Study proves genetic variations influence severity of cystic fibrosis

TORONTO - Subtle differences in genes other than the defective CFTR (cystic fibrosis transmembrane conductance regulator) gene known to cause the disease cystic fibrosis (CF), can significantly modify the severity of CF, a large new multi-centre international study has concluded. A report on the findings appears in the October 6 issue of The New England Journal of Medicine.

The study, led by University of North Carolina (UNC) at Chapel Hill , Case Western University and The Hospital for Sick Children (SickKids), shows for the first time that particular variants of the transforming growth factor beta 1 (TGF b 1) gene are largely responsible for how badly the illness affects patients' lungs.

More than 50 hospitals and medical centres and scores of physicians across Canada and the United States participated in the investigation, which was actually two closely related studies with separate groups of patients. Findings were essentially the same for both groups, but the large pool of subjects was needed to make the data statistically significant.

“This is a very important study in terms of understanding molecular mechanisms of CF as well as its potential for disease prognosis and treatment,” said Dr. Julian Zielenski, project director in Genetics & Genomic Biology at SickKids and co-author of the paper “Although, mutations in the CFTR gene are the primary cause of CF, variations in other genes, called CF modifiers, may significantly affect the severity of CF.”

Due to the complex interactions between modifier genes and the environment, a modifier gene study requires a large study population in order to be conclusive.

“We are confident in this study's findings, specifically of the adverse effect of the TGF b 1 gene on the severity of lung disease in CF, as this was the first truly large-scale, well-designed study satisfying all criteria required to draw meaningful conclusions,” said Dr. Zielenski.

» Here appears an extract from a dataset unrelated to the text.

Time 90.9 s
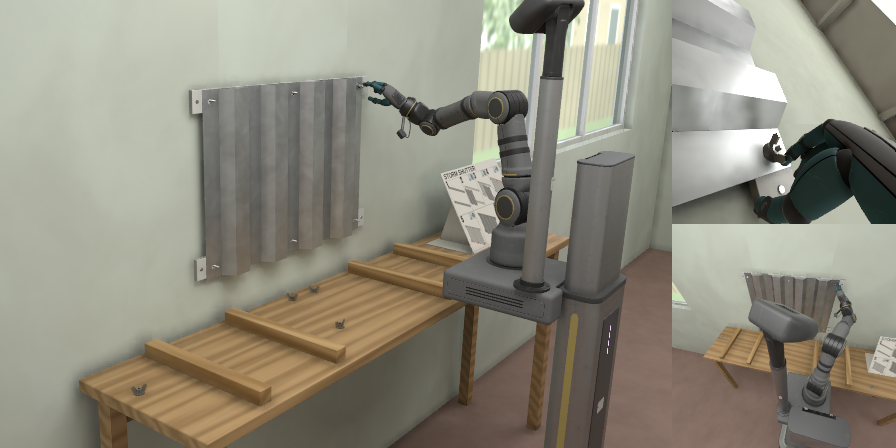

“We are very grateful for the enthusiastic participation of persons with CF and their families as well as the CF Clinics across Canada, as we would not be able to conduct this research without them,” added Dr. Zielenski. “We will continue to collaborate with the US groups to study more modifier genes for CF, as well the role of these modifier genes in other diseases such as chronic obstructive pulmonary disease.”

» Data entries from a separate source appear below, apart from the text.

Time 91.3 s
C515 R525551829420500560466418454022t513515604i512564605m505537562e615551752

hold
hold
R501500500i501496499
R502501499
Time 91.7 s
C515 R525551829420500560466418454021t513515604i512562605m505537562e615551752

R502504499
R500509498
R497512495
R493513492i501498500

According to principal investigator Dr. Michael R. Knowles, professor of medicine at the UNC School of Medicine, this study is especially important in the field of genetic modifiers, because there were enough patients -- over 1,300 -- and a robust study design to assure that their observations are likely correct. “That is in contrast to much of the previous work in this area where the number of subjects was usually too small to be conclusive,” said Dr. Knowles.

The size of the study enabled the researchers to take into account numerous possible variables such as sex, other illnesses like asthma, enrollment sites, associated diseases and infections.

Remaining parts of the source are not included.